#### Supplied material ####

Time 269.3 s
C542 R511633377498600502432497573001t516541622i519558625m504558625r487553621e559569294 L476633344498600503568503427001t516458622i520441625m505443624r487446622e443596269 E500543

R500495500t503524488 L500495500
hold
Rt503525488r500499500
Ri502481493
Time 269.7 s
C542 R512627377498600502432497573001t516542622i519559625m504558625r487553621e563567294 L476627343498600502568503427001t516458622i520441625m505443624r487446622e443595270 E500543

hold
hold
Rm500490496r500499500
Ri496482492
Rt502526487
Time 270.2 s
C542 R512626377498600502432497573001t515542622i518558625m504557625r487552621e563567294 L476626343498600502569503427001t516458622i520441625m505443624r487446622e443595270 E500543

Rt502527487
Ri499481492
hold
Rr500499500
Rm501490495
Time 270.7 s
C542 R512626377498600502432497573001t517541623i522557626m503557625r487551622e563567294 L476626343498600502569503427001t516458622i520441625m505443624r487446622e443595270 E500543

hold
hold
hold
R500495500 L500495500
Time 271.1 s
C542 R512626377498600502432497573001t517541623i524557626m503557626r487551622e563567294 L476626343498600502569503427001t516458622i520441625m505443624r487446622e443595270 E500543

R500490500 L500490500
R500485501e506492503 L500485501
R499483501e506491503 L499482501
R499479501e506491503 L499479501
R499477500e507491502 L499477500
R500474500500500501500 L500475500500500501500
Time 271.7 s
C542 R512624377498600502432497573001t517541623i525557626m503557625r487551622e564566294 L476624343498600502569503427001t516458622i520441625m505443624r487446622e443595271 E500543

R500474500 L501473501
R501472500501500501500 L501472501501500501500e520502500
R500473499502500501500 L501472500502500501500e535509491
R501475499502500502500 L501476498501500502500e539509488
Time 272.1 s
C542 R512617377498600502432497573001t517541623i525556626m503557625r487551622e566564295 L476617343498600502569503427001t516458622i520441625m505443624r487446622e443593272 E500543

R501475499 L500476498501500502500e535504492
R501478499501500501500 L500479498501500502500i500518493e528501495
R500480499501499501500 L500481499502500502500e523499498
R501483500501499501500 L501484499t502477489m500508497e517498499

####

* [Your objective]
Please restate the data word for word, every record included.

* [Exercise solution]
Time 269.3 s
C542 R511633377498600502432497573001t516541622i519558625m504558625r487553621e559569294 L476633344498600503568503427001t516458622i520441625m505443624r487446622e443596269 E500543

R500495500t503524488 L500495500
hold
Rt503525488r500499500
Ri502481493
Time 269.7 s
C542 R512627377498600502432497573001t516542622i519559625m504558625r487553621e563567294 L476627343498600502568503427001t516458622i520441625m505443624r487446622e443595270 E500543

hold
hold
Rm500490496r500499500
Ri496482492
Rt502526487
Time 270.2 s
C542 R512626377498600502432497573001t515542622i518558625m504557625r487552621e563567294 L476626343498600502569503427001t516458622i520441625m505443624r487446622e443595270 E500543

Rt502527487
Ri499481492
hold
Rr500499500
Rm501490495
Time 270.7 s
C542 R512626377498600502432497573001t517541623i522557626m503557625r487551622e563567294 L476626343498600502569503427001t516458622i520441625m505443624r487446622e443595270 E500543

hold
hold
hold
R500495500 L500495500
Time 271.1 s
C542 R512626377498600502432497573001t517541623i524557626m503557626r487551622e563567294 L476626343498600502569503427001t516458622i520441625m505443624r487446622e443595270 E500543

R500490500 L500490500
R500485501e506492503 L500485501
R499483501e506491503 L499482501
R499479501e506491503 L499479501
R499477500e507491502 L499477500
R500474500500500501500 L500475500500500501500
Time 271.7 s
C542 R512624377498600502432497573001t517541623i525557626m503557625r487551622e564566294 L476624343498600502569503427001t516458622i520441625m505443624r487446622e443595271 E500543

R500474500 L501473501
R501472500501500501500 L501472501501500501500e520502500
R500473499502500501500 L501472500502500501500e535509491
R501475499502500502500 L501476498501500502500e539509488
Time 272.1 s
C542 R512617377498600502432497573001t517541623i525556626m503557625r487551622e566564295 L476617343498600502569503427001t516458622i520441625m505443624r487446622e443593272 E500543

R501475499 L500476498501500502500e535504492
R501478499501500501500 L500479498501500502500i500518493e528501495
R500480499501499501500 L500481499502500502500e523499498
R501483500501499501500 L501484499t502477489m500508497e517498499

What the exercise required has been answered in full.